La SGDL n'a pas hésité à s’écarter des principes du contrat d’édition et à prendre "des chemins de traverse", selon l’intitulé d’une des tables rondes, en invitant Amazon à parler de Kindle Direct Publishing (KDP), son programme d’auto-édition. "Même quand on n'est pas très bon en math, il semble évident qu'on va gagner plus sur une plate forme qui vous laisse 70"% du prix de vente d'un livre à 4 ou 5 euros, par rapport aux 8"% de droits sur un livre à 22 euros", a calculé Laurent Bettoni, un des premiers utilisateurs de KDP, qu’Amazon met en avant.
Ecrivain qui avait déjà été publié, et qui maîtrise les différentes étapes de la production d’un livre, il s’est tourné vers l’auto-édition faute d’avoir rencontré chez les éditeurs de l’intérêt pour ses manuscrits suivants.
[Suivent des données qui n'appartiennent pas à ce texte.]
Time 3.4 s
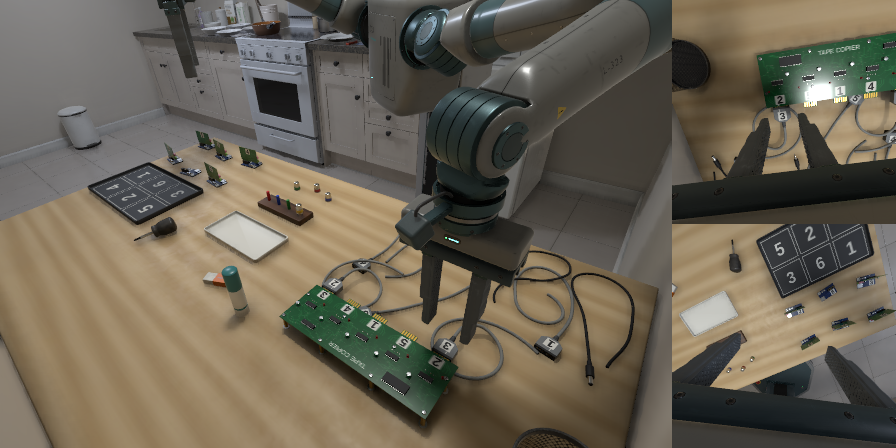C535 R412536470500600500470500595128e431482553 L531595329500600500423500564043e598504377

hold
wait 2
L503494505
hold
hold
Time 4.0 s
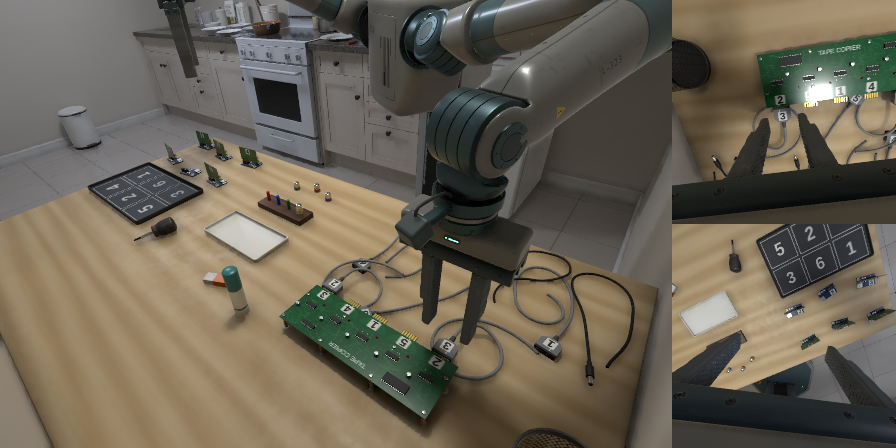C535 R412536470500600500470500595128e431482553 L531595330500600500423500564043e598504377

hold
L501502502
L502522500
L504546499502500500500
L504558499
Il s’en porte très bien depuis, et a même trouvé du travail dans l’édition chez La Bourdonnaye. "Mais ces 70 % perçus sur le prix d’un livre correspondent à tout le travail de correction, de fabrication, de promotion, etc. du livre qu’il faut faire soi-même", prévient-il.
"L’auto-édition ne garantit pas le succès d’un livre, elle donne juste de la liberté à l’auteur" a averti Marie-Pierre Sangouard, responsable des contenus Kindle d’Amazon France. "Près de 40 % des titres du top 100 de nos meilleures ventes numériques sont publiés dans le programme KDP", a-t-elle toutefois glissé sans préciser leur nombre total, qui se mesure en "dizaines de milliers".
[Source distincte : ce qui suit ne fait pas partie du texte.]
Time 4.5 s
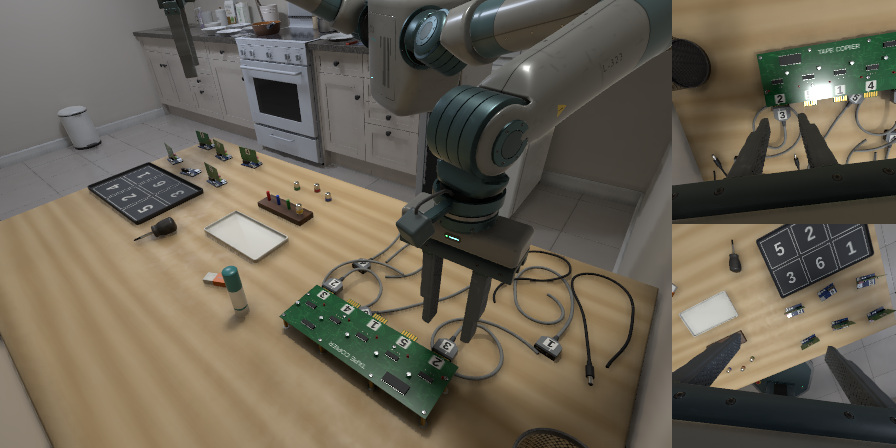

L’auto-édition est aussi devenu un moyen de se faire repérer par les éditeurs qui surveillent désormais ces classements. La Bourdonnaye alimente ainsi une de ses collections confiée à Laurent Bettoni. Et l’édition numérique devient une nouvelle source de revenus, qui peut même paraître généreuse : La Bourdonnaye, de même que la nouvelle maison E-Fraction, verse 25 % de droits sur les livres numériques, mais sans à-valoir.
Pénélope Bagieu, qui a fait le chemin inverse, de son blog vers la bande dessinée classiquement éditée, a bien mesuré la valeur du travail de l’auteur sur les réseaux sociaux, par exemple dans la préparation de ses séances de dédicaces. Mais les expériences ne sont pas toujours reproductibles et couronnées de succès, comme en a témoigné avec une certaine auto-dérision Llucia Ramis, jeune auteure barcelonaise remarquée par un éditeur numérique anglophone, dont elle n’a plus entendu parler une fois son livre traduit.
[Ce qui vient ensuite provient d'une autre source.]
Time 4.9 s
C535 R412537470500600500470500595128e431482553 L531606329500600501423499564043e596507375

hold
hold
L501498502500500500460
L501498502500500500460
Sur un modèle en devenir, mais qui semble plus solide, Patrick Gambache a évoqué la mise en place du prêt numérique en bibliothèque, dont les droits sont calqués sur ceux de la vente de volumes papiers à ces mêmes bibliothèques. Une continuité très différente de la rémunération proposée par Kindle Unlimited, le système d’abonnement ouvert par Amazon aux Etats-Unis, au Royaume-Uni et en Allemagne. Marie-Pierre Sangouard ne peut rien dire de son lancement en France, sinon qu’il est certain, et qu’un livre emprunté rapportait le mois dernier 1,56 dollars (1,23 euros) à son auteur du programme KDP (la rémunération varie en fonction de l’abondement d’Amazon).
C’est supérieur aux recettes des systèmes d’abonnement financés par la publicité, d’abord testés dans la musique, et qui arrivent dans le livre. "Les revenus sont epsilonesques", a tranché David El Sayegh, secrétaire général de la Sacem, société de gestion de droits dans la musique, venu partager l’expérience d’un secteur dont l’évolution paraît toujours aussi inquiétante aux professionnels du livre.
La suite du forum a évoqué également les revenus complémentaires qui peuvent venir des bourses de création, des résidences d’auteur, des prestations publiques (pas toujours) rémunérées. Des recettes provenant de sources multiples, ce qui ne facilite pas leur obtention par rapport à d’autres droits annexes au fonctionnement bien rôdé : au total, le droit de copie, le droit de prêt et le droit de copie privée génèrent environ 16 millions d’euros à répartir entre les auteurs.
Ces auteurs, qui espéraient se faire entendre de la ministre de la Culture sur la thématique de leur forum et en attendaient une manifestation d’attention sous la forme d’une visite promise à la clôture de ces deux journées, ont appris qu’ils avaient dû faire l’objet d’un arbitrage douloureux : Fleur Pellerin était mobilisée pour l’inauguration de la FIAC.